The latest outlook from Friends First predicts that average house prices will continue to rise by at least 10% percent in 2019.

The author of the report, economist Jim Power is pointing the finger of blame directly at the government.

“This could have been foreseen in the sense that; in a country that is still experiencing rapid population growth, it is inevitable that if you stop building houses and if you destroy the construction capability of the economy – well then you are going to end up in this situation,” he said.

Lack of supply

Labour spokesperson Cllr Andrew Montague says the Hansfield queues are a symptom of the housing market in its current state.

“Property dealers need to sit down and the Government and the Department of Housing need to work out some ways of dealing with it,” he said.

“But really, the fundamental problem is the lack of supply.

“People wouldn’t be queuing up for days at a time if there were enough houses to go around.
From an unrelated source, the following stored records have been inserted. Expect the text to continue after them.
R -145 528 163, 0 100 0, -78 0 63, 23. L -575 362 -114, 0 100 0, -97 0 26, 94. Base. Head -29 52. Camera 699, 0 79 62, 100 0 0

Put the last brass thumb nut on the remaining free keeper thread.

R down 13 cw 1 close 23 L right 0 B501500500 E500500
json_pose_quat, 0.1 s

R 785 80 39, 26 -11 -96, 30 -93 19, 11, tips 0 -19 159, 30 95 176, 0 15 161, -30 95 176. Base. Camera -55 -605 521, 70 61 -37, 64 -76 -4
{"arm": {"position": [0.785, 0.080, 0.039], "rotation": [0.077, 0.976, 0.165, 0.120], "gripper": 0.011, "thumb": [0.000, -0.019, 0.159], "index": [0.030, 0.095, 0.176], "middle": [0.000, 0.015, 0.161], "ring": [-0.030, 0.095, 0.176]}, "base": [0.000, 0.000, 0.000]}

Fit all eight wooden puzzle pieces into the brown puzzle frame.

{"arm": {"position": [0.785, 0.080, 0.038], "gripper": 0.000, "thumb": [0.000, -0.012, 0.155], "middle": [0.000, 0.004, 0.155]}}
“We think that the Government needs to start building houses itself and not just wait for the private sector to step in.”

Sign of the times

PJ Delaney, the owner of the local newsagents in nearby Ongar, told Newstalk that it is a sign of the times.

“I think it is sad really that people are in such desperate [need] for somewhere,” he said.
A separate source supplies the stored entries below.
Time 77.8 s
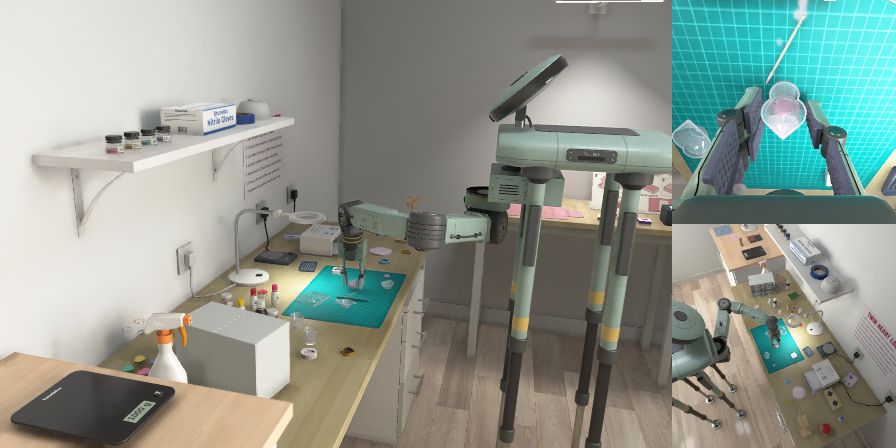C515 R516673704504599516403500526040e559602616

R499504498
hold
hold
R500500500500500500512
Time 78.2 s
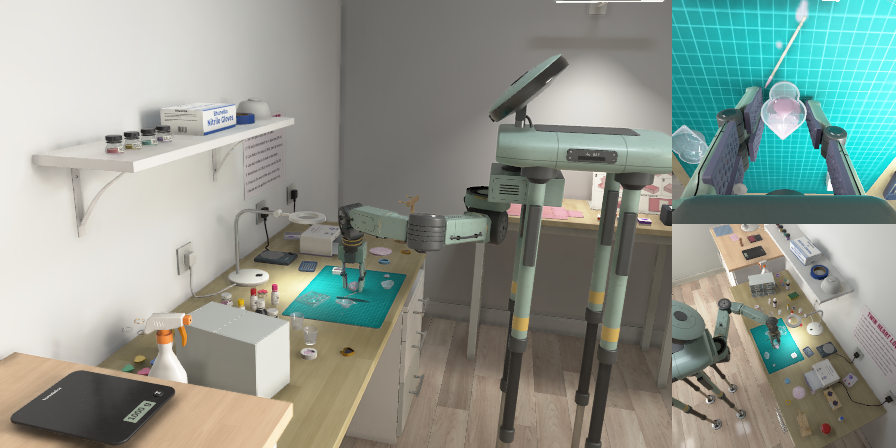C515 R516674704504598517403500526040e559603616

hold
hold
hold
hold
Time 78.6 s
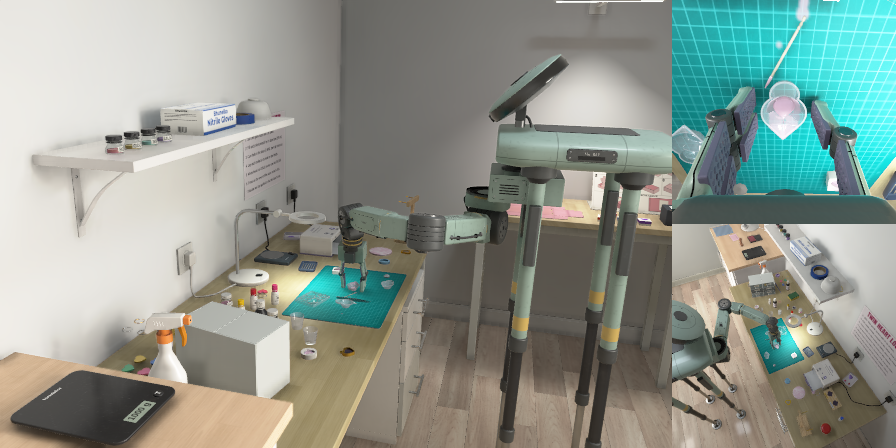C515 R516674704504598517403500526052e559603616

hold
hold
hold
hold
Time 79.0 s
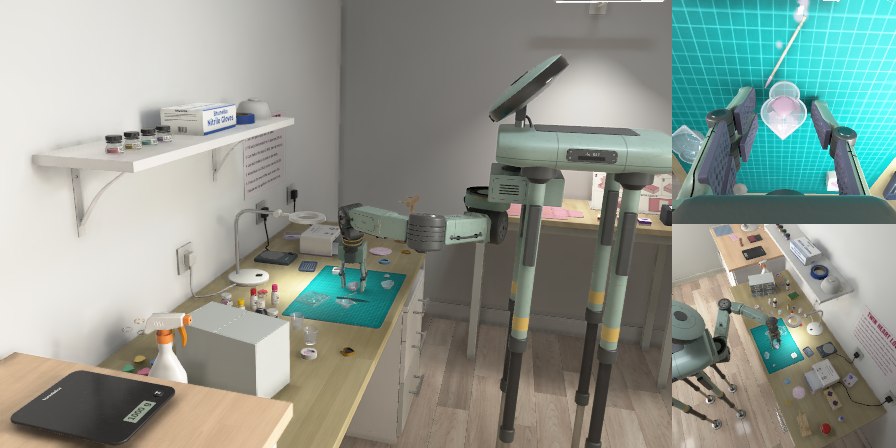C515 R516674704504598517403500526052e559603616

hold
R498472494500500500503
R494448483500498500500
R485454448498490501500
“But unfortunately that is the times we live in now and there is a lack of so many developments at the moment that for people this is what they have to do in order to get a roof over their head.”

Celtic Tiger queues

Yesterday afternoon, estate agents Kelly Walsh arrived at the Hansfield development and handed out tickets to potential buyers in the queue.

Cllr Montague said a fairer system for home buying needs to be put in place until the crisis in supply can be addressed, noting that any new system must be, “to people and not leave them in such an awful situation where they are queuing for days and maybe not even get anything out of it.”

“I think we need to leave that part of the Celtic Tiger behind us and use some fair way of letting people queue for these houses,” he said.

“But really that is only a short term solution – the long term solution is to have more houses.”